The only valid solution is $p_1$ because $p_2>1$ . Therefore $p=\frac{3-\sqrt5}{2}\simeq\boxed{38.19\%}$

Condition the problem on the outcome of the first one or two tosses. If Alice throws H, she wins. If Alice throws H and Charlie T, he wins. If Alice throws H and Charlie throws H as well, we are back at the original state, with Alice about to roll again.
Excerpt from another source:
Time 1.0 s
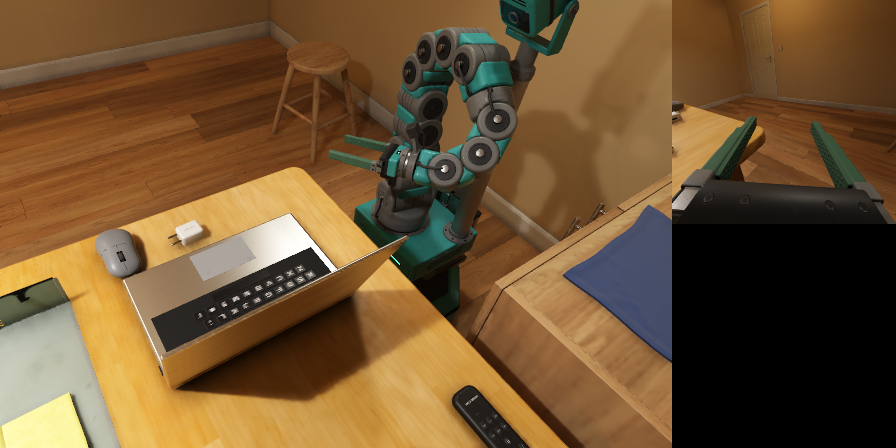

Thus, if the probability of throwing H is $p$ and if the probability that Alice wins is $q$ , then $\begin{aligned} q & = \; p \times 1 + (1-p)(1-p)\times0 + (1-p)p \times q \\ q & = \; \frac{p}{1 - p(1-p)} \end{aligned}$ Since we want $q=\tfrac12$ we obtain $p^2 - 3p + 1 = 0$ , and so $p = \tfrac12(3 \pm\sqrt{5})$ . Only $p = \tfrac12(3-\sqrt{5})$ is a valid probability, making the answer \boxed{38.19660113\} %.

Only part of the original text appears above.